Uma amiga perguntou-se se queria que me levasse as conchas e eu aceitei de imediato. Pareceu-me a solução ideal para que nada me tocasse nos mamilos. Ansiei a chegada dela mas, não a avisei que os planos de parto tinham mudado e, em vez de ir ter connosco a Cascais, foi a Almada, ao Garcia de Orta. Portanto, nada de conchas para ninguém e a saga dos mamilos continuava. Entretanto a minha amostra de Purelan (Lanolina) tinha acabado e, reparei que não me sentia pior por isso. Senti que o leite e o ar apenas era mais eficaz do que a pomada.

Na segunda noite no hospital tive a subida do leite. De manhã quando me vi ao espelho fiquei incrédula. Parecia MESMO que tinha implantes. Eu, pessoa com maminhas mais pequeninas de sempre, agora com aquele volume ahah. Até me ria sozinha tal era o cenário! Mas, para além da parte cómica, havia também a parte desconfortável. As mamas super inchadas e duras, pesadas e com a pele já a reluzir. Achei que era boa ideia massajar no banho com água quente e tratei de levar o Vasco comigo, no berço, para dentro da casa de banho.

Não havia grandes diferenças. Não saía pinga de leite com a massagem, mas o quente sabia bem e isso compensava.

Os primeiros dias em casa, no que toca a este assunto, foram desafiantes. Sentia as mamas muito cheias, duras, quentes e sentia pequenos nódulos em várias zonas. Sabia que não podia deixar encaroçar e por isso, fazia 2 banhos longos, quentes, diariamente. Cheguei a pedir a bomba de extracção manual à minha cunhada para ver se sentia algum alívio. Mas não. Saía pouco leite, o mamilo ficava igualmente sensível e pouco mais.

Só me apetecia ter as maminhas ao ar, mas já não era viável porque já pingavam leite. Não sabia muito bem como gerir isto. Entre usar soutien de amamentação para ter discos absorventes e os mamilos apertados contra tecido ou mamas livres e a pingar leite por todo o lado. (Foi aí que percebi a importância de não termos visitas nos primeiros dias! Como gerir isto tudo?)

Bom, entretanto as conchas emprestadas chegaram e eu respirei de alívio. Conseguia ter os mamilos livres e a roupa vestida. Perfeito! E foi perfeito até ficar com engurgitamento numa zona da mama depois de ter saído de casa com as conchas postas e pano babywearing ao mesmo tempo. Passo a explicar – as conchas, ainda que com parte de silicone, criam pressão na mama. Mais um bebé junto ao peito com pano babywearing? Péssima ideia! (Fica já o aviso para vocês- o que NÃO FAZER).
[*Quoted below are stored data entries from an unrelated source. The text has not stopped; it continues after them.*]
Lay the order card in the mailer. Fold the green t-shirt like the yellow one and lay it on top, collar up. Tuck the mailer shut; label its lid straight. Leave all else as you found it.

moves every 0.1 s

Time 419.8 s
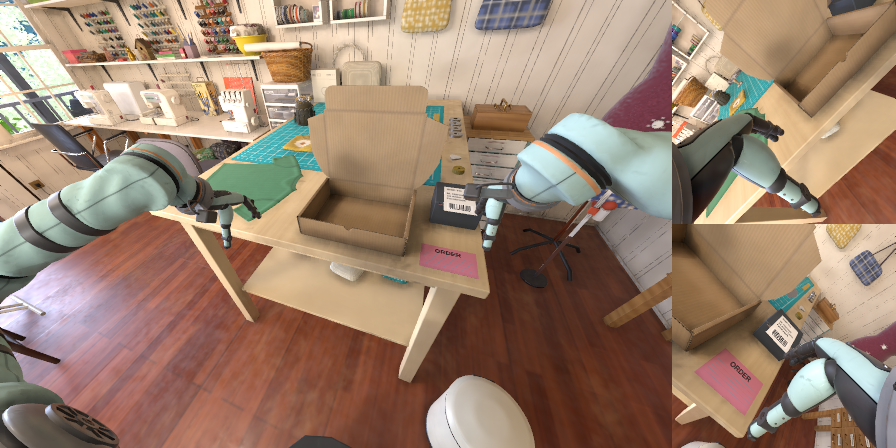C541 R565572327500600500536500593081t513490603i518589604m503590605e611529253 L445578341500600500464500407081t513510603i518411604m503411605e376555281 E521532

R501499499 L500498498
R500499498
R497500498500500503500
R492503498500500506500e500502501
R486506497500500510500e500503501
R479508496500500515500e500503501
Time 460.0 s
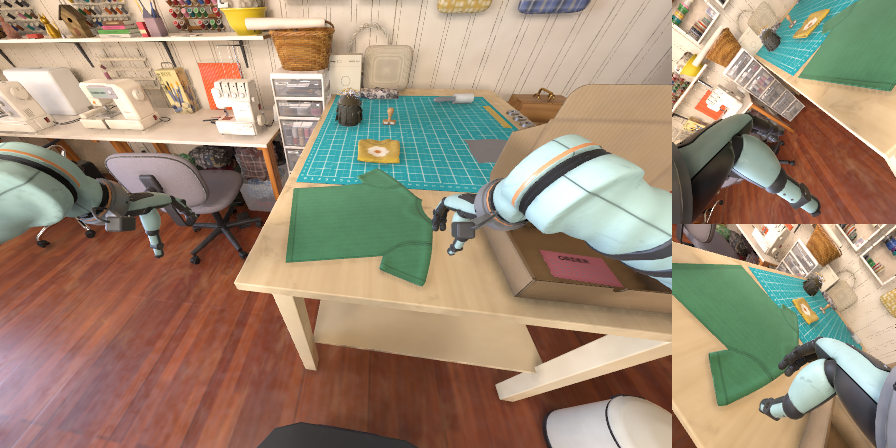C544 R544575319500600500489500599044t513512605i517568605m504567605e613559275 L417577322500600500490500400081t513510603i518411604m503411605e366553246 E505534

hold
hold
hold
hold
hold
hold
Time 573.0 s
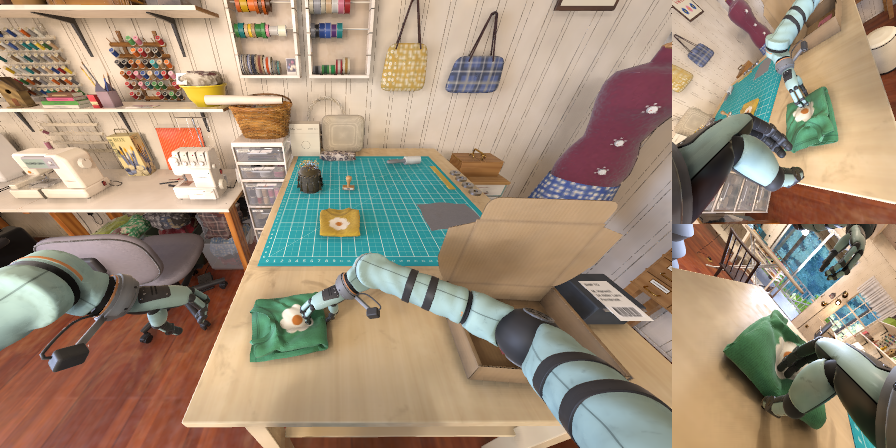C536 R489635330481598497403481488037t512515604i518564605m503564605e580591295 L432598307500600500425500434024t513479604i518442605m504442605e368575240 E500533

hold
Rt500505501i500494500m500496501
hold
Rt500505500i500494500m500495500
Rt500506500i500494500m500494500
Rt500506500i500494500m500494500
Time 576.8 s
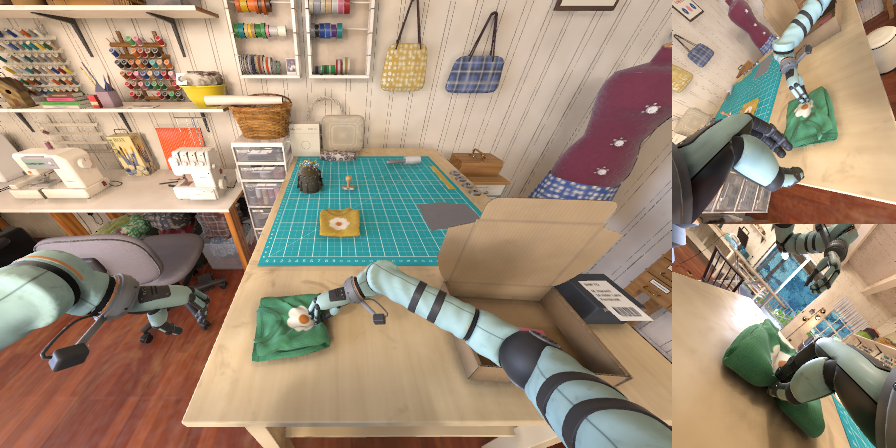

Cheguei a casa depois dessas 2/3 horas de disparate e notei uma zona vermelha na mama direita. Sabia que era engurgitamento mas não percebia porquê. Ele estava a fazer bem a pega. Eu até alterava as posições em que ele mamava para drenar o máximo possível a mama…Não entendia. Voltei para o banho e massajava da forma que podia e conseguia. Era doloroso e, pior, parecia não ter resultado nenhum. Já não sabia o que fazer. Punha gelo depois dele mamar, punha couve, fazia a massagem e os banhos quentes, punha o queixo dele o mais próximo possível da zona vermelha para drenar…enfim. No dia seguinte senti-me doente. Sentia-me febril, pesada, sonolenta e, acima de tudo, preocupada.
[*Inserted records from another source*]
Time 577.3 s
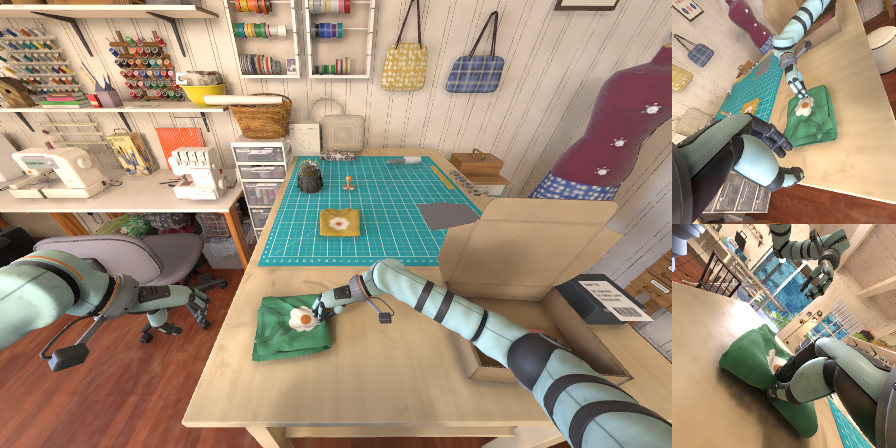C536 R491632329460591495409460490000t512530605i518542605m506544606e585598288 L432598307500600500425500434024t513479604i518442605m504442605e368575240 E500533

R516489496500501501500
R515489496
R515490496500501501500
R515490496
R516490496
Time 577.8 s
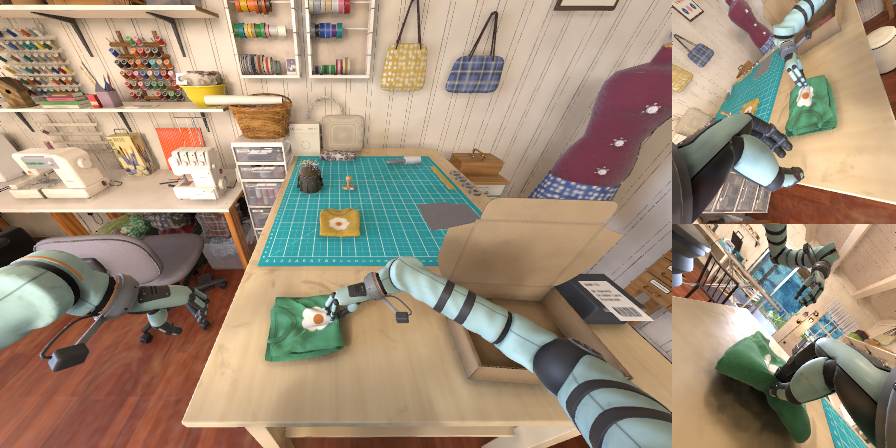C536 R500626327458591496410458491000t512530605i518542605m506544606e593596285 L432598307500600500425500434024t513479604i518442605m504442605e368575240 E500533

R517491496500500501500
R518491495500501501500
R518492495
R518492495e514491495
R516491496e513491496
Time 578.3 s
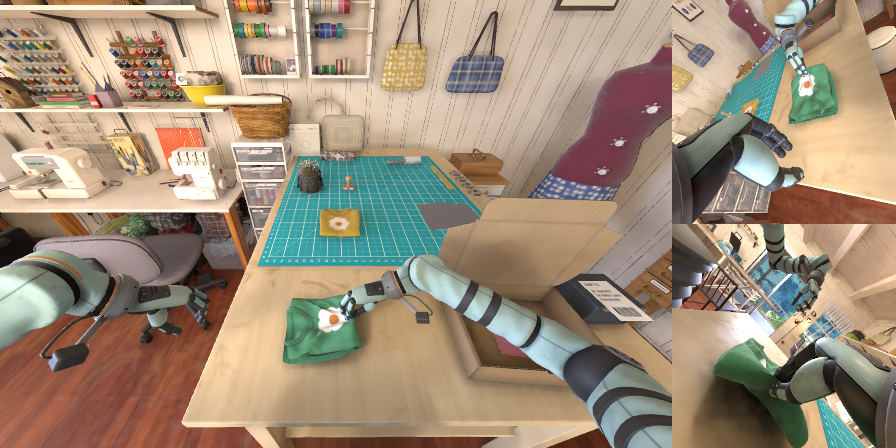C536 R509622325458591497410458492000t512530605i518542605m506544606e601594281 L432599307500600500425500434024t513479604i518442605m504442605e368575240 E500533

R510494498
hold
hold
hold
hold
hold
Comecei a fazer um homeopático para ajudar na inflamação, deixei de usar as conchas imediatamente, não usava soutien e evitava qualquer pressão na mama (com ele no colo era difícil e à noite tinha de dormir com o braço para cima para ter a mama o mais livre possível).
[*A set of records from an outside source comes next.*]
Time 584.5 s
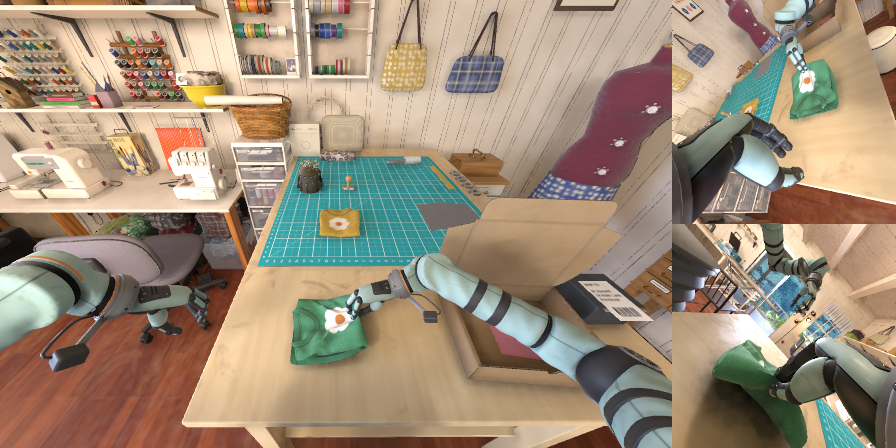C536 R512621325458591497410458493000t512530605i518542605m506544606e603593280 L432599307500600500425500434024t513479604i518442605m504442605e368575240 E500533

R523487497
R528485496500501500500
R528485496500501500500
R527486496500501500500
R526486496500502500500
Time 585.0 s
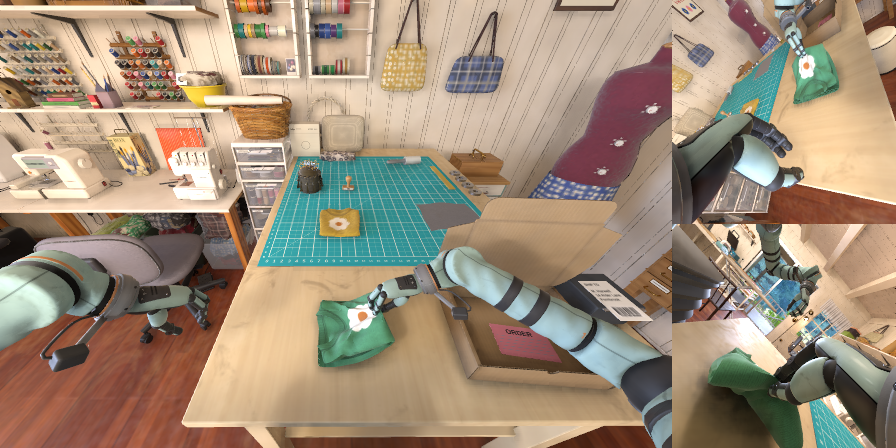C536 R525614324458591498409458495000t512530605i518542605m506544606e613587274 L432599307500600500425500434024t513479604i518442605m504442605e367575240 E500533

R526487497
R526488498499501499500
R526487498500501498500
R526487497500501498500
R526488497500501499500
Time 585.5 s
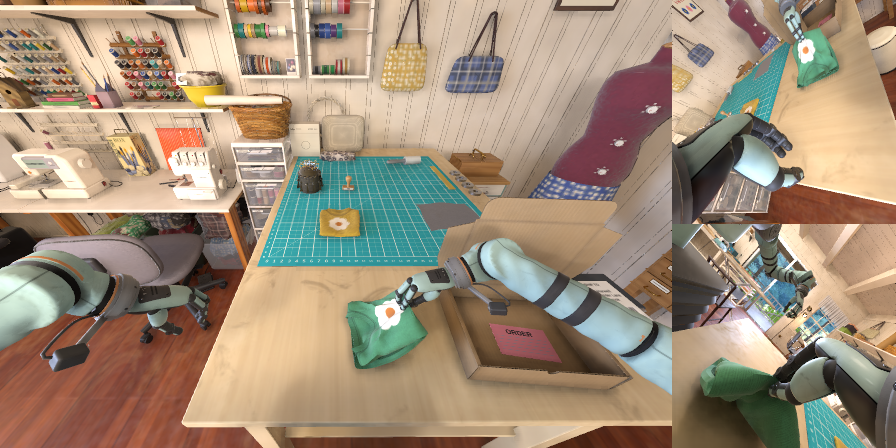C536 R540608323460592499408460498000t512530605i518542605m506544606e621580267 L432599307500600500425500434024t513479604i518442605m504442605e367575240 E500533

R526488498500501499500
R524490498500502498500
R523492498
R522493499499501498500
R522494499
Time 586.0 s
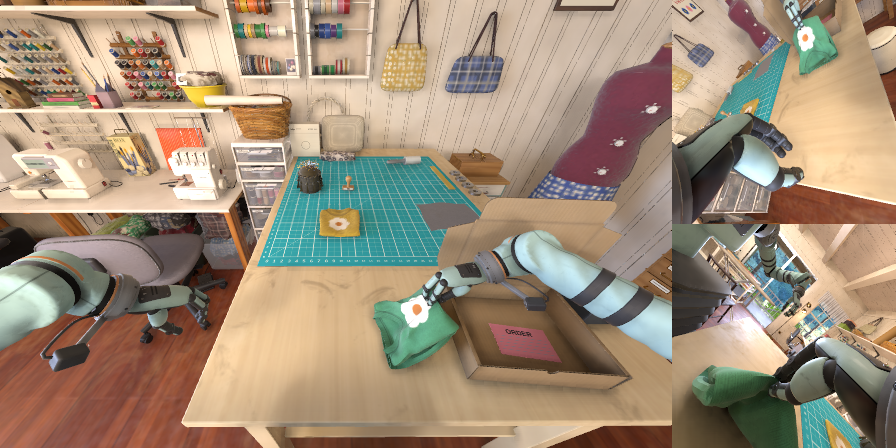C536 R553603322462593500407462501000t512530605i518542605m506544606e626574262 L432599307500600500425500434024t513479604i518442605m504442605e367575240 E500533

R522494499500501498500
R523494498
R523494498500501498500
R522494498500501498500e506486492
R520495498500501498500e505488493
Tive de ser muito disciplinada no que toca às massagens e aos banhos quentes. Era mesmo necessário e, no mínimo, 2 por dia.

Bom, no final da primeira semana, senti que a produção de leite já estava equilibrada às necessidades do Vasco e as mamas estavam a voltar ao confortável. Já não as sentia demasiado cheias nem duras, a vermelhidão estava a passar, os pequenos nódulos dissolviam-se com massagem intensa e os mamilos já estavam habituados à sucção.

Por esta altura o soutien era usado apenas quando saía de casa com os discos de amamentação reutilizavéis, o Purelan já estava posto de lado e as conchas eram usadas apenas durante as mamadas nocturnas. Enquanto o Vasco mamava de um lado, eu colocava a concha do outro só para apanhar o leite que pingava (e que era bastante!).

Para além desta adaptação à amamentação propriamente dita – que considero normal e comum, outra questão pouco falada e que senti bastante foi – a POSTURAL CORPORAL (mas isto fica para um outro post).